This has been a question which has been bugging me for a while.
When we are creating a new table in my project I am asked by my leads to use a column which has most/max number of unique values which makes a perfect sense. But the problem is to achieve this they are also asking me to create a Record_id/ETL transaction id - which would be a unique number generated for each row and to use this as unique primary index.
Does this make sense?Is this a good practise? What are the benefits of this approach? I read somewhere this would cause unnecessary overhead on the DB.
I was in an understanding that we should be using a data column/columns combination which would make the primary index for most part to be unique. Someone please help me understand?
Since your primary index will be used to access the data as well as distribute it using the suggestion below would address only distribution.
If there is not a combination of columns on the table that will be unique then a data modeler may need to be involved.
If you end up generating a dumb key, consider generating a sequential numeric column possibly using Identy column.
Thanks rjg.. but if i am creating a sequential number for the purpose of primary index how will this help in the performance of the queries as we are no where using those sequential numbers in the joins or where conditions?
It won't help with joins unless you propagate those IDs to the related tables. (For example, when creating an order in the Order table the application generates an Order_ID and then uses that value to create rows in the Order_Item table.) Likewise, it won't enable single-row access unless the query knows the generated ID. (However, single-row access can be helped in this case by a secondary index on something that is meaningful to the person issuing the query.)
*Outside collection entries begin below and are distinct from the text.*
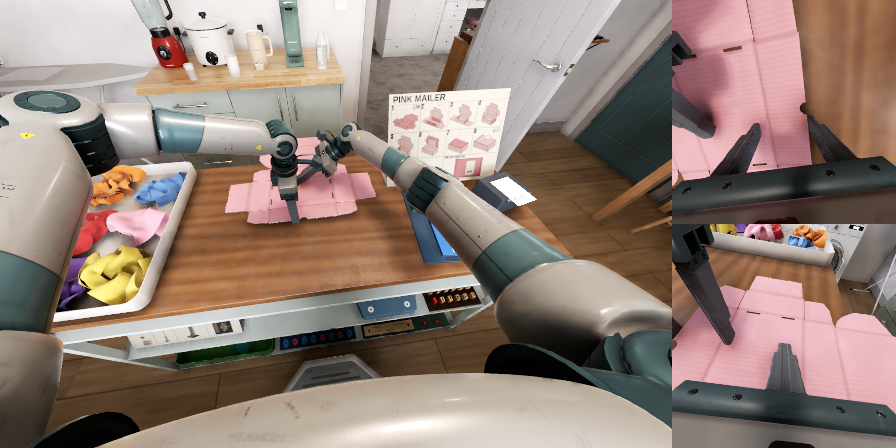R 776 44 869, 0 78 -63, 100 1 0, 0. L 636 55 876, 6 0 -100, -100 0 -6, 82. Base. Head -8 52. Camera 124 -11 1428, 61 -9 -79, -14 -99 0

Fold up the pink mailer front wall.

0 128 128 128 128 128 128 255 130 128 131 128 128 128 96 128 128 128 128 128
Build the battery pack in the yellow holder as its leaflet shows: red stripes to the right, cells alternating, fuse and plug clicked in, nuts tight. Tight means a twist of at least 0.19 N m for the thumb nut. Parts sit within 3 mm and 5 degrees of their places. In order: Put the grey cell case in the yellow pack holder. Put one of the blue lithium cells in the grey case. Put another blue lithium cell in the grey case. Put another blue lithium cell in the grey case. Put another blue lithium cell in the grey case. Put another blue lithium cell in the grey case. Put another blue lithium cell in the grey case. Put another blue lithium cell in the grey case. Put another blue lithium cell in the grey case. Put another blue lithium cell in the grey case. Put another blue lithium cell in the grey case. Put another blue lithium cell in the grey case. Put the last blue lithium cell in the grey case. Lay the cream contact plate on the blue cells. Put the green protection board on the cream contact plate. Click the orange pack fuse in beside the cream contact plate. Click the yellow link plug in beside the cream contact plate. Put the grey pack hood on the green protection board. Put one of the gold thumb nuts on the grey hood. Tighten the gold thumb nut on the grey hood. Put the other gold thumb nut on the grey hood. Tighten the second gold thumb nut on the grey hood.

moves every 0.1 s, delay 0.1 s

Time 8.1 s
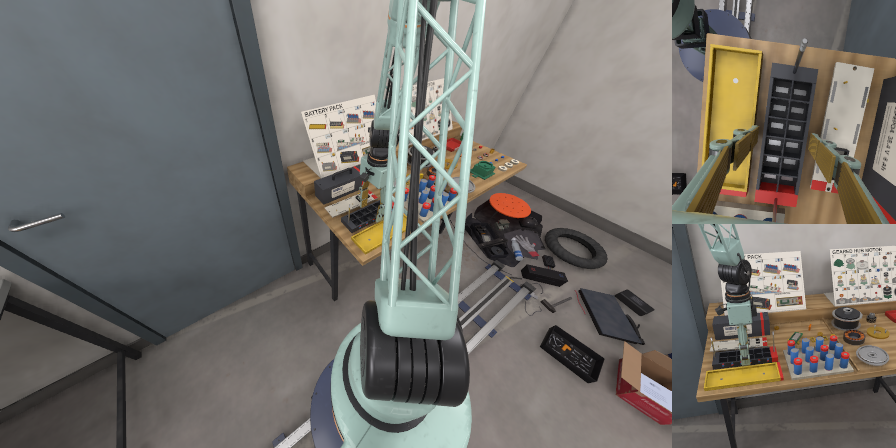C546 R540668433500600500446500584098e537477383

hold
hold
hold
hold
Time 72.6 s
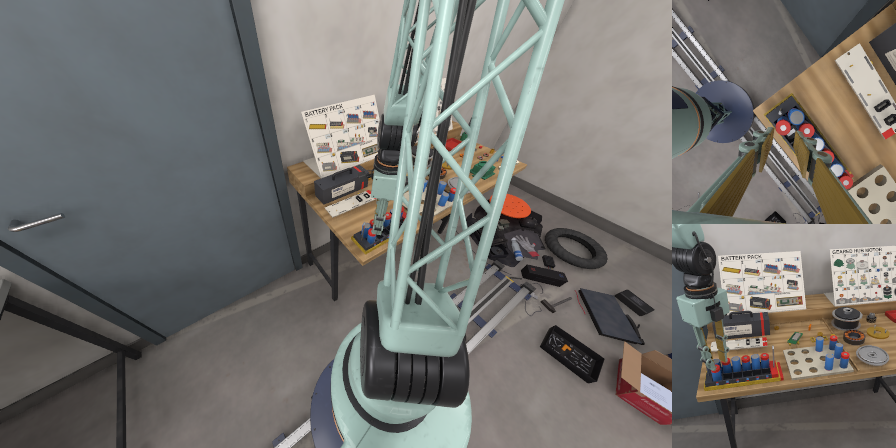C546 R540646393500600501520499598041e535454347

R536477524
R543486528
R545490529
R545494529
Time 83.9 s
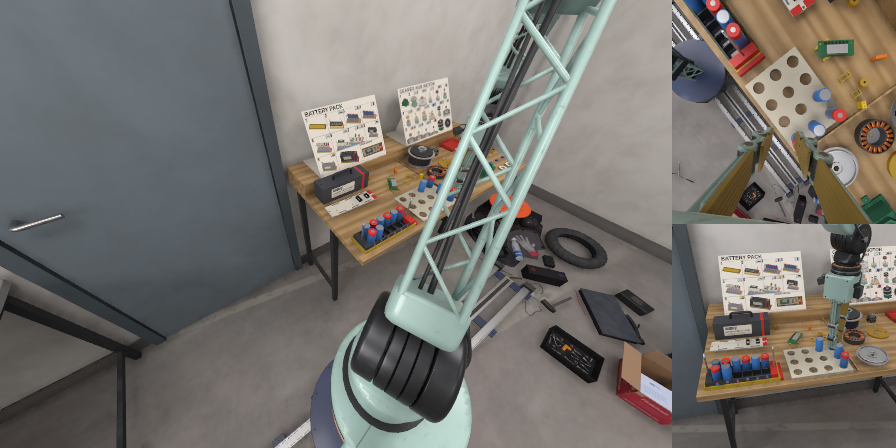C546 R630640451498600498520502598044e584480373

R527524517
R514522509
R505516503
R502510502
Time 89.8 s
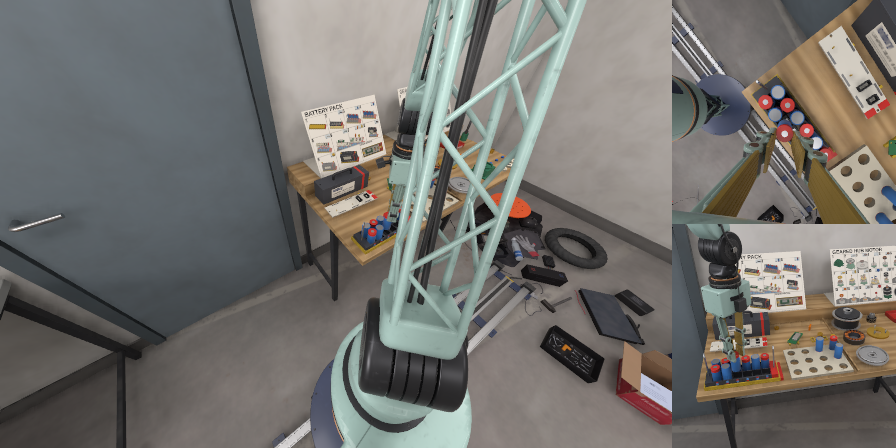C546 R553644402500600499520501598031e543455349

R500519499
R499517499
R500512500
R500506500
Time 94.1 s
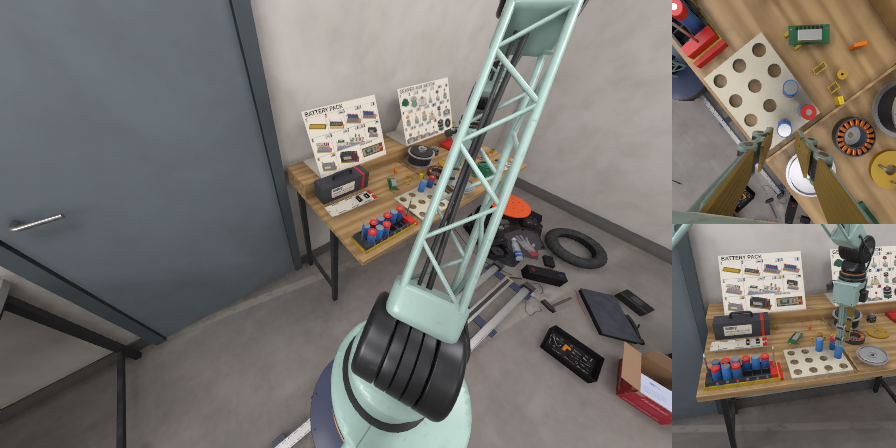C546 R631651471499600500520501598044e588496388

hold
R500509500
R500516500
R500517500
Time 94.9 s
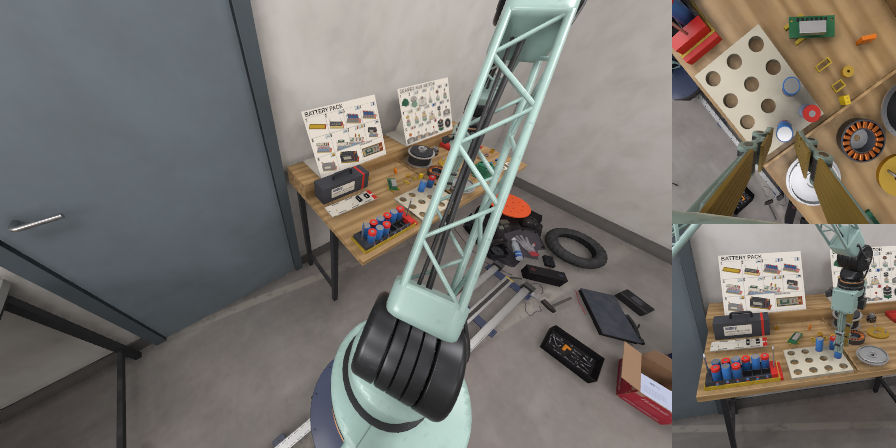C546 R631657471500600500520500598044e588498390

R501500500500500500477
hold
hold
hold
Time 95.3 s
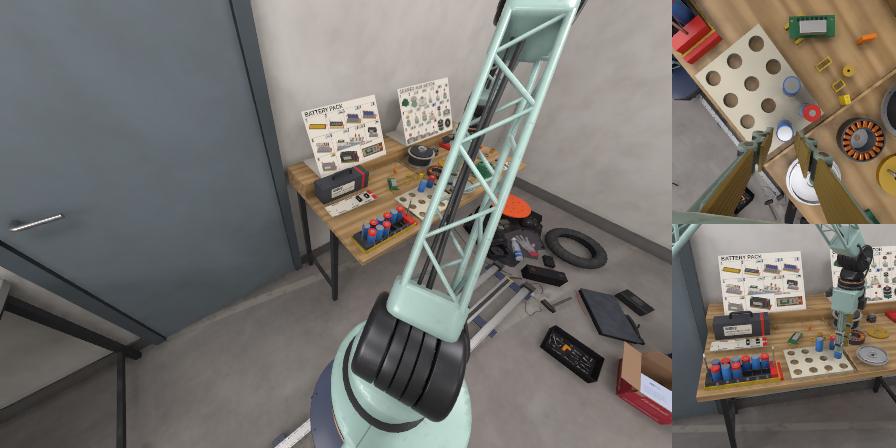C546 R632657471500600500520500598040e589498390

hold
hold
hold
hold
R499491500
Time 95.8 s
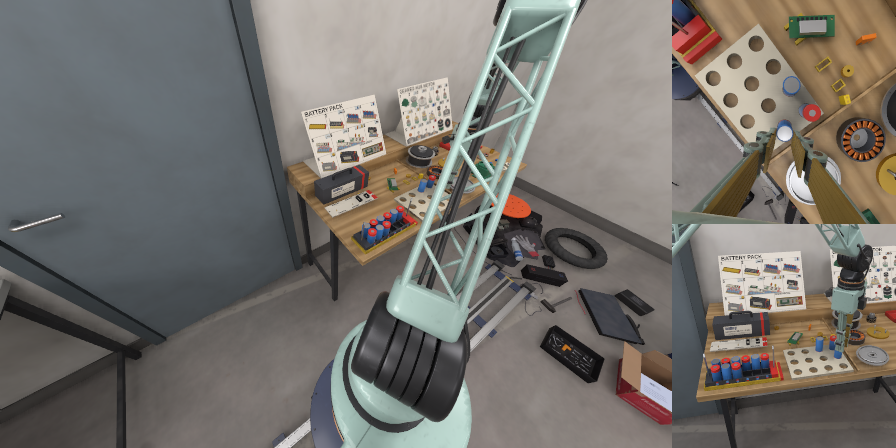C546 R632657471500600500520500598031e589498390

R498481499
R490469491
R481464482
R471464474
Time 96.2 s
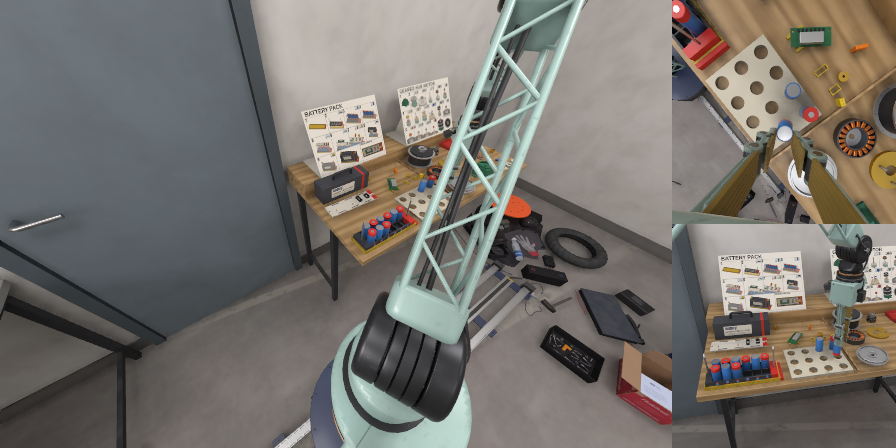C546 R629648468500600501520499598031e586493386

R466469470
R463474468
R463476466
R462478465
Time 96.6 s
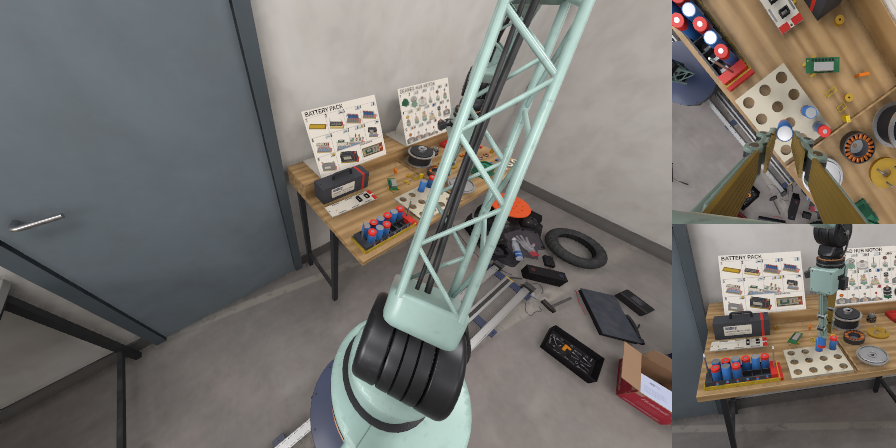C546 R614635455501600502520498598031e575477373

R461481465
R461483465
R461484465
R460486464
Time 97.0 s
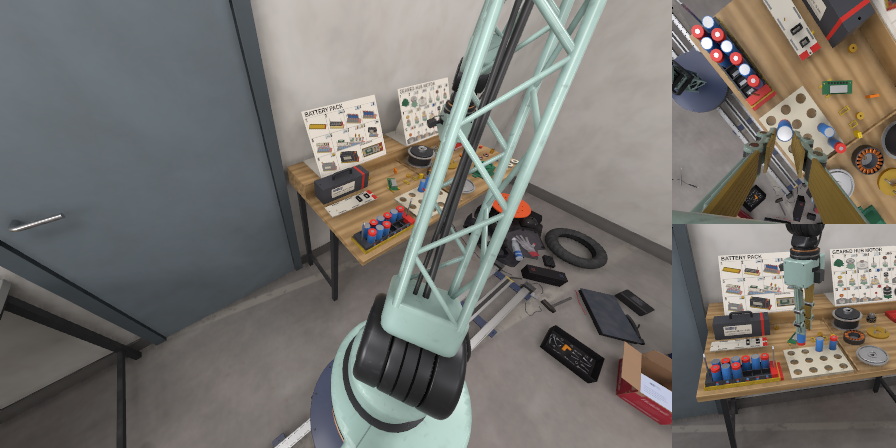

In relational theory, a primary key is sort of a "natural" unique identifier of an entity instance. To continue the order example, this might be considered the order number, or it might be thought of as the CustomerName-Timestamp-Destination. Employee Number (usually sequentially assigned) might identify an Employee instead of some other combination of values which might not be guaranteed to be unique. But sometimes (often?) sequential numbers are entirely arbitrary and mean nothing to anyone, and you can see this in data models that include these in every single table, no matter what. As far as I know, the philosophical debate on whether this is good practice continues unresolved.